Muita agitação e problemas para resolver que se nos deparam no nosso quotidiano, de solicitações várias, deixam-nos desprovidos de tempo para nós.
É nesses momentos que necessitamos de parar para reflectir, sob pena de arrastarmos situações que, nos podem levar a tomar resoluções precipitadas.
Fazer uma ligeira introspecção, se possível, num sítio calmo e liberto de movimento, é para mim o ideal e, depois não ficar muito tempo nesse estádio e partir para a acção.
Naquela manhã de sol assaltou-me o desejo de passar pelo Convento do Varatojo. Tenho boas recordações dos momentos de meditação, do grupo de oração, orientado pelo padre franciscano Simões e alguns noviços. Esses encontros de oração, na capela ou numa das salas do convento, traziam-nos paz de espírito e ajudavam-nos a suportar a carga que carregávamos aos ombros depois de uma semana de trabalho e lutas.
Havia partilha e acompanhamento que naquele lugar tão calmo, à sombra do convento, nos trazia de volta à serenidade.
Digamos que íamos beber à fonte .
O convento do Varatojo foi edificado no reinado de D. Afonso V, para cumprimento da promessa feita a Santo António, na sequência do seu pedido de auxílio para as campanhas do norte de África.
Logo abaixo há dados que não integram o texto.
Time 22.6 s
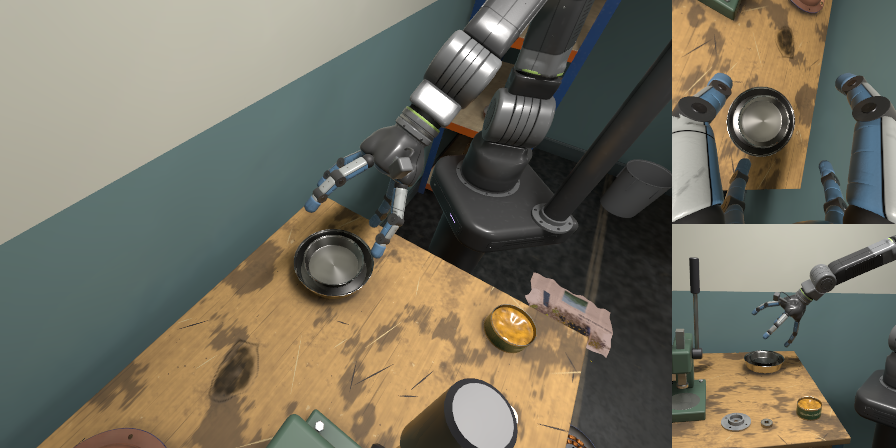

Foi o próprio monarca que lançou a primeira pedra com a presença dos elementos do clero, nobreza e povo.
No início, o Convento foi entregue à Ordem dos Frades Menores ou Franciscanos que na actualidade ainda se mantém.
Foi classificado como Monumento Nacional desde 23 de Junho de 1910.
A Capela de Nossa Senhora do Sobreiro construída em 1977, encontra-se à entrada do lado esquerdo e já no átrio.
É adornada com talha dourada e mármores.
A entrada da Igreja tem um pórtico ogival e o tecto mudéjar.
Na Igreja de uma só nave e sem transepto, encontramos as paredes revestidas com azulejos do século XVIII.
A arquitectura apresenta os estilos gótico, maneirista e barroco.
A Capela-mor, rica em talha dourada tem um lambril de azulejos com cenas da vida de Santo António.
O claustro do convento em tipo gótico apresenta dois andares com arcadas ogivais por onde as glicínias trepam floridas, na Primavera.
Segundo a tradição, D. Afonso V assomava à janela dos seus aposentos para falar aos pobres e distribuía-lhes esmolas.
O convento tem uma grande mata por onde se pode passear para descansar o olhar e a mente.
Respirando o ar puro, sente-se o perfume das árvores e das flores.
Foi neste Convento que em 1995 foram celebradas as minhas Bodas de Prata pelo Padre Azevedo e, em 2003, realizou-se o Baptizado do meu neto Lourenço. Também na Igreja foi celebrada a Missa de Acção de Graças do 9º Aniversário da AUTITV seguido do almoço piquenique na mata. Contámos com a presença da Vereadora da Cultura Drª Ana Umbelino.